10X单细胞通讯分析之CrosstalkR（特异性和通讯强度的变化都很重要）

hello，大家好，生信一线员工这次给大家再分享一个细胞通讯的软件CrosstalkR，一样的道理，我们先来看文献，最后分享一下代码，文章在CrossTalkeR: Analysis and Visualisation of Ligand Receptor Networks,在这里再次重新强调一下，做细胞通讯，不能只关注对比中特异的配受体对，更好看看共有的配受体对通讯强度的变化，之前分享过一个方法也分析了通讯强度的变化，文章在单细胞数据细胞通讯分析软件NATMI。希望引起大家足够的重视，好了，我们开始看看文献。

Abstract

Motivation: Ligand-receptor (LR) analysis allows the characterization of cellular crosstalk from single cell RNA-seq data. However, current LR methods provide limited approaches for prioritization of cell types, ligands or receptors or characterizing changes in crosstalk between two biological conditions.（这里如前所说，配受体特异性和强度变化同等重要）。
Results:CrossTalkeR is a framework for network analysis and visualisation of LR networks. CrossTalkeR identifies relevant ligands, receptors and cell types contributing to changes in cell communication when contrasting two biological states: disease vs. homeostasis. A case study on scRNA-seq of human myeloproliferative neoplasms reinforces the strengths of CrossTalkeR for characterisation of changes in cellular crosstalk in disease state.(这个地方也说的我们通常的分析思路，大家对于这个应该不陌生)。

Introduction

Understanding cellular crosstalk is vital for uncovering molecular mechanisms associated with cell differentiation and disease progression.（ $\color{red}{这是共识}$ ）。这一部分主要讲了一下几点：
（1）information of cellular proximity and crosstalk is not captured（单细胞技术的缺点）
（2）current LR inference methods usually predicts, hundreds of potential LR pairs for a given scRNA-seq dataset making their interpretation challenging （目前方法上的缺陷，大部分软件是这样的预测配受体）。
（3） most 20 LR methods focus on the analysis of a single scRNA-seq experiment and are not able to characterize changes in cellular crosstalk between pairs of conditions,（这里就体现通讯强度在不同条件下的变化，而不是简简单单知道哪些特异性的配受体）。
（4）CrossTalkeR explores network-based measures to rank cell types, receptors,ligands, cell-receptors and cell-ligand pairs regarding their importance in cellular crosstalk in a single or a pair of biological conditions.（怎么样，分析思路绝对是perfect），并且和cellphoneDB的库可兼容，看来cellphoneDB一哥的地位无可撼动。
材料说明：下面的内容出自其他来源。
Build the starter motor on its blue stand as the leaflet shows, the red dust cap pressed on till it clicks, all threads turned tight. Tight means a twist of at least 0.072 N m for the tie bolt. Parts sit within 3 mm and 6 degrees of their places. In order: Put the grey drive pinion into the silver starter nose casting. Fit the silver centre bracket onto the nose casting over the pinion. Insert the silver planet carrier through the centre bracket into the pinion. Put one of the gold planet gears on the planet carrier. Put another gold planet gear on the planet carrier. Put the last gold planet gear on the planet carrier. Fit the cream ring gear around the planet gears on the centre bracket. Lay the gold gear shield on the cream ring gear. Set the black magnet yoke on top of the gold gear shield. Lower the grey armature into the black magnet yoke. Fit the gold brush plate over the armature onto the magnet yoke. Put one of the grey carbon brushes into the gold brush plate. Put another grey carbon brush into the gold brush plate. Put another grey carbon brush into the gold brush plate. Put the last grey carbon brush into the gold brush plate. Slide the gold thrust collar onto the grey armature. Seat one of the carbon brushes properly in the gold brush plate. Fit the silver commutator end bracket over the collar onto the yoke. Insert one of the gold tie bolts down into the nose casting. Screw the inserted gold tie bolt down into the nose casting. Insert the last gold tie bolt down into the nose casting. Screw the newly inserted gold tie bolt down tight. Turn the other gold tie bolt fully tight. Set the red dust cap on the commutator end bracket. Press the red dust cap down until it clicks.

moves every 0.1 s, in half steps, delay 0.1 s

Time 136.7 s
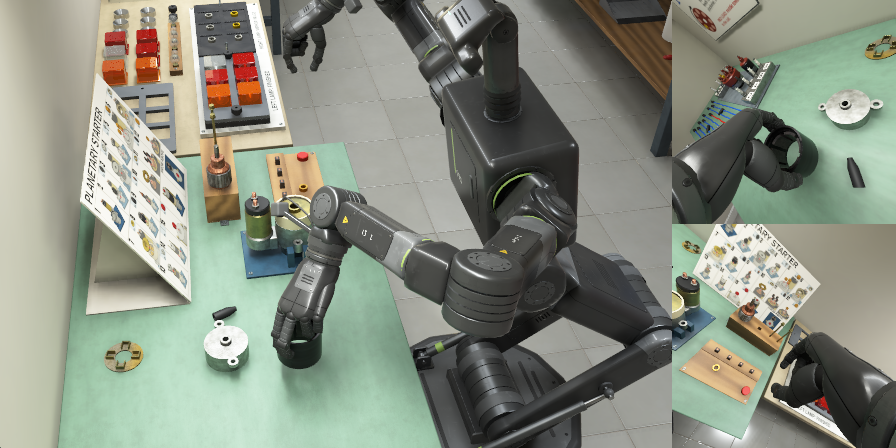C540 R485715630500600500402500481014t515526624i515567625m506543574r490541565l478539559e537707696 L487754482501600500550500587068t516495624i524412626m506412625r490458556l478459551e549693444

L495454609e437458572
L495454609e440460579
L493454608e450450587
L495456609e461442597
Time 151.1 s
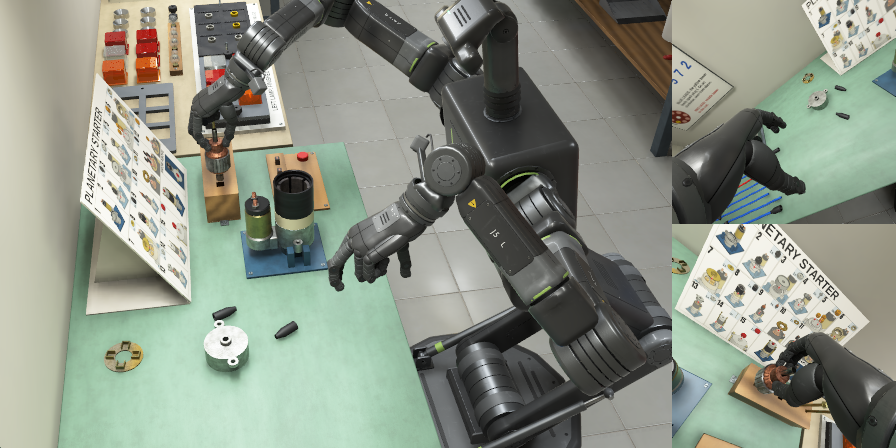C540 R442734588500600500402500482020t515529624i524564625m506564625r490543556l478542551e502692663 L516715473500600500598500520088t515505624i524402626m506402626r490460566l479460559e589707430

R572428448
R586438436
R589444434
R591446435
Overview and implementation

图片.png

我们来看看这个软件的几个特点。
1、疾病样本和正常样本是分开分析的。（数据是否整合我们需要进一步看看）
2、配受体的强度仍然采用平均值相乘的方法
3、对于不同state下的配受体，对比配受体强度的变化（上调和下调），及调控网络
4、配受体优先次序的排序，这个很创新
我们详细看看每步的过程。

Network Construction

CrossTalkeR constructs two representations of the LR network.
（1）On the cell-cell interaction (CCI) network, the nodes are defined by each cell-type and the edges are weighted by characteristics of the interactions 。 number of LR pairs and sum of weights of LR pairs。（数量和强度）
（2）On the cell-gene interaction (CGI) network, the nodes represent gene and cell pairs (ligand and sender cell or receptor and receiving cell) and the weights are amsmath igiven by the mean LR expression.（细胞基因的相互网络）。
（3）differential CCI and CGI networks are obtained by subtracting the condition state network, e.g.disease, from the control state network. In this way, the interactions with positive values are up-regulated in the condition and the negative valued interactions are down-regulated on the experiment (disease) state.（对比分析）。

Network-based analysis

（1）Node Ranking approaches:（这部分我们详细翻译一下）：
We apply distinct network property methods to rank either the CCI and CGI network. By default, measures take the weights of LR pairs into account.（使用不同的网络属性方法对CCI和CGI网络进行排名。默认情况下，度量会考虑LR对的权重。）

图片.png

不知道大家能不能详细看出来和之前分析方法的不同。

方法：

图片.png

这部分是解释说明，相对简单。

图片.png

这个地方说的是基因细胞网络的构建。

图片.png

这个地方解释CCI网络，和我们通常的网络差别不大。

图片.png

研究差别倒是很省事😄

图片.png

这里强调了，数据是在整合的基础上构建网络的，整合方法推荐的是Seurat的（恕我直言，der）。

图片.png

和上面一样，研究等级。

最后一部分很值得我们注意：：

PC analysis of network properties

CrossTalkerR employs PCA as a mean to combine distinct network measures. By default, it provides scores of two first PCs as a mean to rank either gene-cell pairs in GCI networks or cells in CCI networks.（排序的方式居然是PCA），CrossTalkeR also provide importance of variables within the PCs to make then interpretable. We interpret that the first PC capture global interactions, whilethe second PC local interactions. Top up-regulated cell-gene pairs predicted by PC2 include matrix (FN1/MSC, COL1A1/MSC) and TGFB signalling associated genes (TGFB1/Megakaryocyte), as previously discussed.。

图片.png

我们来看看参考代码

1 - Step Extract data from Seurat Object

require(EWCE)
require(tibble)
require(biomaRt)
require(tidyr)
require(dplyr)
# Basic function to convert mouse to human gene names
data_ <- readRDS('path_to_data')
alldata <- NormalizeData(alldata, normalization.method = "LogNormalize", scale.factor = 10000)
allgenes <- rownames(alldata)
matrix1 <- as.data.frame(alldata@assays$RNA@data)
matrix1 <- matrix1[rowSums(matrix1[,2:dim(matrix1)[2]])!=0,]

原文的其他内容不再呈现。